Назойливо лезли в голову докучливые, путанные мысли, и стихли. Осели они только тогда, когда легли теплые губы на вздрагивающие глазницы и под ладонями зашуршала нежная персиковая кожа.

– Ух ты, работничек. Устал. Последние дни заработался совсем. Нельзя же так, глупый. Чего ради надрываться? Ну, давай, давай скорее, раздевайся. Ужинать будем.

Закружилась.

– Кончено. Ты арестован. Сегодня не выпущу больше никуда.

Прянула на грудь и запела вздрагивая:

– Серьезно, милый, три вечера тебя нет. Я одна. Нехорошо. Тоскливо.

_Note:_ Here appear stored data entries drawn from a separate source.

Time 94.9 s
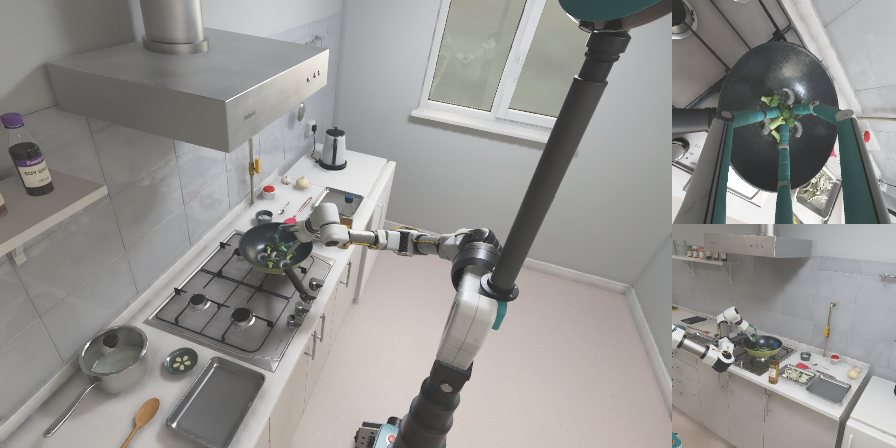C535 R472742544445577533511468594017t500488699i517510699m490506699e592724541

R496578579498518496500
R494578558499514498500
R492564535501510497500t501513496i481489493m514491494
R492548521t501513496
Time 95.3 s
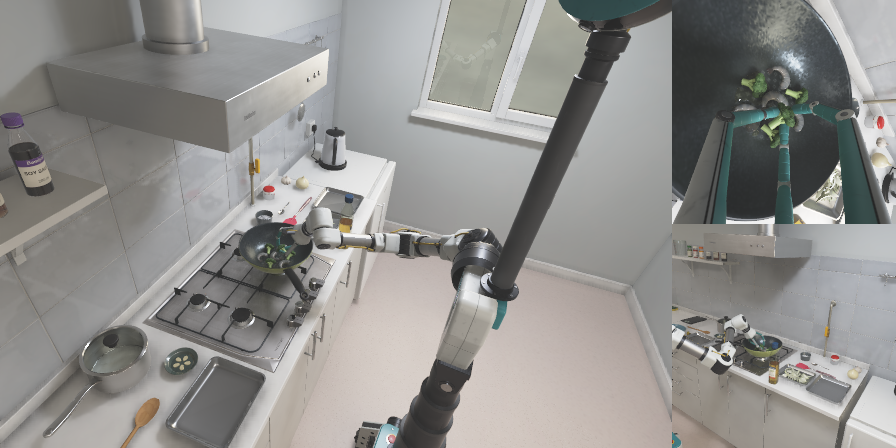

– А ты бы плясала, вот и весело было бы.

Схватил в охапку. Где-то за плечами грохнули докучливые, тяжелые мысли, и грудь с болью выдохнула:

– Юлка, Юлка, радость ты моя, что я с тобой делать буду? Куда я с тобой?

– А разве я не нужна? Так выбрось в окошко.

Обвила руками шею, всем телом приросла. Шагнул с ней к окну, глянул вниз на мостовую. Дрожь прошла по телу снизу вверх, загривок затрепетал, как будто живой звереныш завозился там.

Отпрянул назад, не выпуская Юлочки.

Но не упала бы Юлочка, если бы и выпустил ее Джега из рук. Всем телом приросла она, закрыв глаза, к груди его. Не открывая глаз, протянула ему губы, и с тихим стоном впился он губами и зубами в сладковатое мясо их.

Потом весь вечер был ласковым и мягким как никогда. Качался в мерной колыбели ее речи, и не хотелось ничего, что за этой сладкотекущей струей.

Поздно, совсем поздно, глядя на разбушевавшуюся непогодь за окном, слушая ветреное ворчанье в трубе, почувствовал тепло вокруг себя, как свое собственное тепло, отделенное от того, что билось в ветре и завывало там. И себя и Юлочку ощутил как что-то особое, отделенное от всего.

Повернулся от окна, окунулся в тепло комнатное, свое тепло, глубоко запустил руки в карманы и шагнул в комнату, где Юлочка заплетала на ночь светлые пряди волос.

А люди за окном, от которых отвернулся Джега, тоже спешили каждый к своему теплу. Они пробегали мимо освещенных окон, и чужой свет падал на их поднятые воротники. Один Степа, наперекор всем, шагал в этот вечер по холодным улицам, неся в себе тепло для всех. Наполнявшую его радость он готов был передать любому из встречных, и каждый огонек в окне был родным. Степа верил, что там, за стенами, живут и радуются люди такие же радостные, как он, Степа Печерский, идущий из родильного дома имени Антипова. Склонив голову и глядя на белую дорогу, он видел в то же время перед собой маленькое сморщенное личико Плехана и сияющее, какое-то необыкновенно чистое, лицо Женьки. Степа сдернул шапку и, подняв вверх лицо, посмотрел в далекую звездную синеву. Он знал, знал, что в это же время женькины глаза обращены туда же, и он не ошибался. Лежа на больничной койке, Женька закинула глаза в морозную синь за окном.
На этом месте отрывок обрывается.